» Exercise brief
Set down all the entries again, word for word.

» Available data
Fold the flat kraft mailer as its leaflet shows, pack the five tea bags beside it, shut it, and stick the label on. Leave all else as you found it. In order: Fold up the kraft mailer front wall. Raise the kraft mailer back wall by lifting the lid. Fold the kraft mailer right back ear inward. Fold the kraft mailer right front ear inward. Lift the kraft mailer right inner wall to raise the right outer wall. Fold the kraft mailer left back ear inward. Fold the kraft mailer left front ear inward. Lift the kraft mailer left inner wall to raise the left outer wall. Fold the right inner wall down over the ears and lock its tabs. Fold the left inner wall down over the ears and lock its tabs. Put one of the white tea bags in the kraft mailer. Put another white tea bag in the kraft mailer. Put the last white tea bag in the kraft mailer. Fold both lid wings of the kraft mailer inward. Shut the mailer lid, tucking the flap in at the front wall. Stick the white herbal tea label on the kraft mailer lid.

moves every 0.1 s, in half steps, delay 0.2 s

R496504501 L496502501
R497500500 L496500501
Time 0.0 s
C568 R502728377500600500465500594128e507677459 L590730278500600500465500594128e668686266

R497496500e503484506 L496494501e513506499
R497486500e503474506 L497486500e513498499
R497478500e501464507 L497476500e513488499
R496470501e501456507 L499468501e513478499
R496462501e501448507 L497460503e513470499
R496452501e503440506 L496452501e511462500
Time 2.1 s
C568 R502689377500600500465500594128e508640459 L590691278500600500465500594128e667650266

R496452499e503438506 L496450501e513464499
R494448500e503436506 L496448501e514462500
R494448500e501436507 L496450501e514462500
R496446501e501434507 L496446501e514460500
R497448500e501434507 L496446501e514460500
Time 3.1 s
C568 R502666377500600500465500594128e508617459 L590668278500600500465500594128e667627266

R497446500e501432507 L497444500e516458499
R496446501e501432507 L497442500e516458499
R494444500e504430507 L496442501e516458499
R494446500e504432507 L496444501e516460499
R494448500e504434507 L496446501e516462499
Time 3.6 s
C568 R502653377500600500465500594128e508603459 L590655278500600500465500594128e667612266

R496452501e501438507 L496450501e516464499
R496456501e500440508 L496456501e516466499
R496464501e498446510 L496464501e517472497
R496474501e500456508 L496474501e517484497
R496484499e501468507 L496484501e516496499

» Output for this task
Fold the flat kraft mailer as its leaflet shows, pack the five tea bags beside it, shut it, and stick the label on. Leave all else as you found it. In order: Fold up the kraft mailer front wall. Raise the kraft mailer back wall by lifting the lid. Fold the kraft mailer right back ear inward. Fold the kraft mailer right front ear inward. Lift the kraft mailer right inner wall to raise the right outer wall. Fold the kraft mailer left back ear inward. Fold the kraft mailer left front ear inward. Lift the kraft mailer left inner wall to raise the left outer wall. Fold the right inner wall down over the ears and lock its tabs. Fold the left inner wall down over the ears and lock its tabs. Put one of the white tea bags in the kraft mailer. Put another white tea bag in the kraft mailer. Put the last white tea bag in the kraft mailer. Fold both lid wings of the kraft mailer inward. Shut the mailer lid, tucking the flap in at the front wall. Stick the white herbal tea label on the kraft mailer lid.

moves every 0.1 s, in half steps, delay 0.2 s

R496504501 L496502501
R497500500 L496500501
Time 0.0 s
C568 R502728377500600500465500594128e507677459 L590730278500600500465500594128e668686266

R497496500e503484506 L496494501e513506499
R497486500e503474506 L497486500e513498499
R497478500e501464507 L497476500e513488499
R496470501e501456507 L499468501e513478499
R496462501e501448507 L497460503e513470499
R496452501e503440506 L496452501e511462500
Time 2.1 s
C568 R502689377500600500465500594128e508640459 L590691278500600500465500594128e667650266

R496452499e503438506 L496450501e513464499
R494448500e503436506 L496448501e514462500
R494448500e501436507 L496450501e514462500
R496446501e501434507 L496446501e514460500
R497448500e501434507 L496446501e514460500
Time 3.1 s
C568 R502666377500600500465500594128e508617459 L590668278500600500465500594128e667627266

R497446500e501432507 L497444500e516458499
R496446501e501432507 L497442500e516458499
R494444500e504430507 L496442501e516458499
R494446500e504432507 L496444501e516460499
R494448500e504434507 L496446501e516462499
Time 3.6 s
C568 R502653377500600500465500594128e508603459 L590655278500600500465500594128e667612266

R496452501e501438507 L496450501e516464499
R496456501e500440508 L496456501e516466499
R496464501e498446510 L496464501e517472497
R496474501e500456508 L496474501e517484497
R496484499e501468507 L496484501e516496499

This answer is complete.